2012年春から出版デジタル機構の立ち上げなど電子書籍(アマゾンのキンドルファイアーや楽天のコボ)の本格商戦の開始、ジャスラックと妥協したアップルのiCloudによる音楽サービス開始、NOTTVやもっとTVによるスマートテレビの開始、東京スカイツリーの稼働と明らかに日本は本格的なスマート機器革命の時代に入ろうとしています。

 

国内の情報消費財産業(書籍、音楽、映画やテレビ、ゲーム)はデジタル化、電子化の波に怯えながらもそれに対応する姿勢が見えます。

 

一方家電など機器メーカーは戦う前から「スマート敗戦」と言った状況です。

ソニー、パナソニック、シャープの大幅赤字予想と社長交代、任天堂の赤字予想、NECのリストラなどがそれを象徴しています。

問題はスマート機器(スマートフォン、スマートテレビ、ゲーム機)と言った最先端分野での負け戦であり、米韓メーカーの後塵を拝している点でしょう。

 

筆者は情報消費財産業を翻弄し、機器メーカーにスマート敗戦をもたらした主因は6重苦などの単なる現象的な経済要因を除けば「もの支配論理からサービス支配論理」への全産業的転換の失敗であると考えています。別の表現をすれば「ものつくりからICTもの作りへの転換の失敗」と言う事でしょう。

 

家電版「覇者の驕り」――名門家電メーカーは垂直統合モデルから脱却できるか

 

Amazon vs. Apple: Competing Ecosystem Strategies

 

Competing with Apple: 'Great products may not even be necessary'

 

<サービス支配論理とエコシステム>

 ハーバードビジネスレビューの3月号にはダートマス大学のドン・アドナー教授は「現代は機器の後ろにあるエコシステムの構築が重要であって、偉大な製品すら要らない時代」と指摘しています。そしてアップルの機器とプライベートブランドとも言うべきキンドルファイアーを作ったアマゾンの時代であると指摘して、サムスン、東芝、モトローラ、HP、リム、HTCなどが対応できない世界であるとその差を説いています。
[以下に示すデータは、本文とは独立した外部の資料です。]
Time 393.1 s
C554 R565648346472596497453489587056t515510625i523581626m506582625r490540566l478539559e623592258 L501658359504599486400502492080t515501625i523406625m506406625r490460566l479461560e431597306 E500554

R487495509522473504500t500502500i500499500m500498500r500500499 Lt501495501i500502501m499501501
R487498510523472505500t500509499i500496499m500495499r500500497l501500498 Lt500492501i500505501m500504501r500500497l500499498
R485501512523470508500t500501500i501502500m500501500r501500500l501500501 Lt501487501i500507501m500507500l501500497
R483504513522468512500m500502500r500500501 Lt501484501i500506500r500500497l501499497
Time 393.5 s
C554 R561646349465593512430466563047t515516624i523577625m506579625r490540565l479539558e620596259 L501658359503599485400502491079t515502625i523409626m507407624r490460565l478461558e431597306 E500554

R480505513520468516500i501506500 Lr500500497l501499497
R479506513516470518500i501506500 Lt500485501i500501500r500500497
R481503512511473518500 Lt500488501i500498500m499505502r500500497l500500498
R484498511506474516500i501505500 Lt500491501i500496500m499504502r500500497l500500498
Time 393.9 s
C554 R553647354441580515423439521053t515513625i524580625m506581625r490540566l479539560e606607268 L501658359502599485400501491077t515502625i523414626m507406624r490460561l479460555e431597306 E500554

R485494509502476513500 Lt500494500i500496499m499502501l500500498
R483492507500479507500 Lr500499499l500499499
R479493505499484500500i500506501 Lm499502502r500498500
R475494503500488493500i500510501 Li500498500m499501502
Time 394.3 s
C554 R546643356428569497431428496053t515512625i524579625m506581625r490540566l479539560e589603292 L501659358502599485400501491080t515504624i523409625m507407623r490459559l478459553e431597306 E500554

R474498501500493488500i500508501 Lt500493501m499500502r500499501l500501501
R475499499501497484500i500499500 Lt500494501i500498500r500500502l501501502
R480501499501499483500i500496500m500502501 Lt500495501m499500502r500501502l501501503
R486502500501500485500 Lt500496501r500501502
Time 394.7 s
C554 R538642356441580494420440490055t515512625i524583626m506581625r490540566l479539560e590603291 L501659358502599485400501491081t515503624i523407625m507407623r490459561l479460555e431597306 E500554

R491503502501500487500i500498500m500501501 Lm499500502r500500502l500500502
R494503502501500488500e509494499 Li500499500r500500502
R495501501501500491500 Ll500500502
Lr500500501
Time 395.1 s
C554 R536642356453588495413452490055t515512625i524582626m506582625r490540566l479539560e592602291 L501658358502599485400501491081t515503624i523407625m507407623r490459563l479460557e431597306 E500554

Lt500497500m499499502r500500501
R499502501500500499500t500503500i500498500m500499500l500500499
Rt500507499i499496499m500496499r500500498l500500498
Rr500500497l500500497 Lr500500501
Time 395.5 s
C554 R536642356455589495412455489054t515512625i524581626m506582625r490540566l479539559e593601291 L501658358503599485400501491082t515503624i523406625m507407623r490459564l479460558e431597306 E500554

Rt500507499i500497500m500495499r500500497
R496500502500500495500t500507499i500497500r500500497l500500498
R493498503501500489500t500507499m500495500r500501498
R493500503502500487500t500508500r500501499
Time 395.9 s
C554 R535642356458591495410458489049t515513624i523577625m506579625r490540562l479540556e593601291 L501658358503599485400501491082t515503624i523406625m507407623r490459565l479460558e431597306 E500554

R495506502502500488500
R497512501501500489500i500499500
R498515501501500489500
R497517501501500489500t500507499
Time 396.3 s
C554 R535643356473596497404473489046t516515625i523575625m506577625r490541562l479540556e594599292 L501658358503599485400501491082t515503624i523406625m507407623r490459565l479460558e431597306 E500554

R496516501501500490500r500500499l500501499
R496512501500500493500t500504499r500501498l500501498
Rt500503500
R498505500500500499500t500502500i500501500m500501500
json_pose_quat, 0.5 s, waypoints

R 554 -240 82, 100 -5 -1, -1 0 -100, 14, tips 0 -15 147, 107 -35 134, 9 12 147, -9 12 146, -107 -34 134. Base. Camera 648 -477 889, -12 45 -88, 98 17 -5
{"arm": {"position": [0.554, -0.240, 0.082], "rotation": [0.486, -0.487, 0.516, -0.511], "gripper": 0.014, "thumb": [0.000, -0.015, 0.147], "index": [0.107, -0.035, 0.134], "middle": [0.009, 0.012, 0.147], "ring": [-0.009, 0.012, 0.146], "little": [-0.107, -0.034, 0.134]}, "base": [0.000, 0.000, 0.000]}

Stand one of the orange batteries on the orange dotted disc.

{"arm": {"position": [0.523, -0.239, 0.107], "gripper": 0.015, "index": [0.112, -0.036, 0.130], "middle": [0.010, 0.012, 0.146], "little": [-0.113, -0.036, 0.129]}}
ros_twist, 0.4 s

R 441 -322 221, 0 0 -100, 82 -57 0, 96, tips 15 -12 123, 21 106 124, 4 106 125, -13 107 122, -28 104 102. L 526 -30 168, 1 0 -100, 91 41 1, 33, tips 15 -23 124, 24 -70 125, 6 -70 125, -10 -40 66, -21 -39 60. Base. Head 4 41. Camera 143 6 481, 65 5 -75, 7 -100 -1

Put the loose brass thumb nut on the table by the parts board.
具体的にはアップルのアプリ開発者コミュニティ、iCloudやiTunesストア、それと一体化した様々なアップルの機器(iPhoneiPadiPod、アップルテレビ、マック)の組み合わせと言う事なんでしょう。

そしてそれに対抗しているのはキンドルファイアーを作った唯一アマゾンだと述べています。

 

「アマゾンのキンドルファイアーはカメラも無く、メモリーも少ない全く偉大で無い製品だが良く売れている。それはアマゾンのエコシステムのお陰だ」と言う主張です。そして偉大なエコシステムの前にはアップルのような偉大な製品すら不必要かもしらないと述べています。この指摘は面白いですね。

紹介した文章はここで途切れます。